婴孩取名燎听,生来可听世间众音。恍然间,婴孩长成幼童。修为魔道时,懵懵懂懂偷偷听着世间各种期盼。贪婪的,无助的,祈愿的,还有那上天无门撕心裂肺的。他是个耐得住得坚韧性子,待到再大些,他已不会再因为这些声音而烦乱,反而能沉下心来倾听,一个血统纯正的魔头,一身的魔骨,修着个魔道,却萌生了悲悯之心。
魔族鼎盛,享有至高尊崇自不必说,众长老猜想以他先天条件必青出于蓝而胜于蓝,将创造出魔族无与伦比的强大。
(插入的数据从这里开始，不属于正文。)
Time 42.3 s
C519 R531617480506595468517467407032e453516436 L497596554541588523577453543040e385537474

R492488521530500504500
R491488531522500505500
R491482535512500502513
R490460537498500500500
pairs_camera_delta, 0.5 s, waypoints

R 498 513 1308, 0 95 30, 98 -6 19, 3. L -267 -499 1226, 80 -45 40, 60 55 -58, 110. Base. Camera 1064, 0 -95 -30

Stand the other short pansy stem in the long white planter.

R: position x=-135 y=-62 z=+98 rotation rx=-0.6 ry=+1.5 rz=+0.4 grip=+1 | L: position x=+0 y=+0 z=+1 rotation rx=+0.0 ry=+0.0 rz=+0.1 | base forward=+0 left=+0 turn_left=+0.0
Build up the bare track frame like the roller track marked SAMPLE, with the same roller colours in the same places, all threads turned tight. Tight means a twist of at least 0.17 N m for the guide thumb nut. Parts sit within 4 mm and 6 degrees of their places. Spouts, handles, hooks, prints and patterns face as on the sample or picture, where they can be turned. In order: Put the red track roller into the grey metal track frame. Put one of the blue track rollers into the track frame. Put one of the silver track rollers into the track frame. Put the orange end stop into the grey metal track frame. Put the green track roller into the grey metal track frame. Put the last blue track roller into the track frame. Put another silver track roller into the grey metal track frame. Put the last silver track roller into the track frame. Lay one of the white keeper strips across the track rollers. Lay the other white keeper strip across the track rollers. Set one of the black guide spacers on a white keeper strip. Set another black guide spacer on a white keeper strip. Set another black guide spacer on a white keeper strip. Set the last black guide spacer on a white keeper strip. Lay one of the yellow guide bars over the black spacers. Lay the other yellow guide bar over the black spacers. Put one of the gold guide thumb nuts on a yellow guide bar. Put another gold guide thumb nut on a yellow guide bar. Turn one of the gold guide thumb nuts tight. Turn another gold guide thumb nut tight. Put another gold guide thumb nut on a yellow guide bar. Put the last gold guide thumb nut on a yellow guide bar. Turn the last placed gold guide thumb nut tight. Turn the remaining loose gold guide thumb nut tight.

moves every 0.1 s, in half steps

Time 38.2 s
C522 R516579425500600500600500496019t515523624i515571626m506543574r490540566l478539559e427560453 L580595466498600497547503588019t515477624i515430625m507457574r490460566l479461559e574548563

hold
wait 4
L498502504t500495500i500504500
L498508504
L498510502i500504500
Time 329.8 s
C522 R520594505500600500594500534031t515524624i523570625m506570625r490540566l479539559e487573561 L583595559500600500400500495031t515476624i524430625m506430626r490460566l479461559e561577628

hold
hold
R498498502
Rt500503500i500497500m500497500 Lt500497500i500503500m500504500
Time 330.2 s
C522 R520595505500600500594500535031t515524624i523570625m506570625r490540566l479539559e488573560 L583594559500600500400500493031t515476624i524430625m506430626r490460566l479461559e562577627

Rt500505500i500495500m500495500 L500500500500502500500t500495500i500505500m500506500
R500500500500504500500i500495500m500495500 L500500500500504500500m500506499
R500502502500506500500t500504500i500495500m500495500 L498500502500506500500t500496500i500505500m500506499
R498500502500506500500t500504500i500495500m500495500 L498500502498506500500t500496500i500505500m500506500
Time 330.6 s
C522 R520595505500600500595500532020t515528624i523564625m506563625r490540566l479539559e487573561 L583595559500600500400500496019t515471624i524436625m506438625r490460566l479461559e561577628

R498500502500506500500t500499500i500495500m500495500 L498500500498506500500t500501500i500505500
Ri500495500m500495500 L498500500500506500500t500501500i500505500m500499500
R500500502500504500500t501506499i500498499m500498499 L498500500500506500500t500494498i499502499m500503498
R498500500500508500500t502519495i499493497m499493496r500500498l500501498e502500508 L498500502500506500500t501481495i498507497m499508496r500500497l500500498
魔族节节胜利,随着征战,魔界已够大,他看到魔界强盛繁荣,魔界之内欢歌悦舞,目所及之处皆顺遂美好。
只那一方修魔的屋内,充斥着从不停歇的六界喃喃。
他可以选择不听,偏偏他听了,日复一日,年复一年,百年复百年。
随父亲墨陨第一次征战便是踏上神界。燎听站在天门之外,看着那恢宏的天门,再看着眼前寥落的神族,他们每一个眼神中都抱着必死的坚定和浓烈的恨意。
小时候,他读过六界史册,卷轴中的神族,天门耸立云端,天河浩瀚无匹,神族强者真身银发金瞳,盔甲亦闪烁银光,他们不似魔族神色百态,俱是仙气盈身,面相庄严。
这次双军对峙,明显魔族压顶之势,魔气腾腾,戾气重霄。
双方皆不发一言,燎听看向父亲,只见墨陨目光幽深,王者一般睥睨这战场上的众生。
片刻之间,两军突震鼓声。
魔鼓和神鼓同时发音,震得天河水声轰鸣。
听说,阵亡的神族士兵会被葬入天河,化成天河上蒸腾的雾气,或幻成天界朝霞,或幻化成天河彩虹。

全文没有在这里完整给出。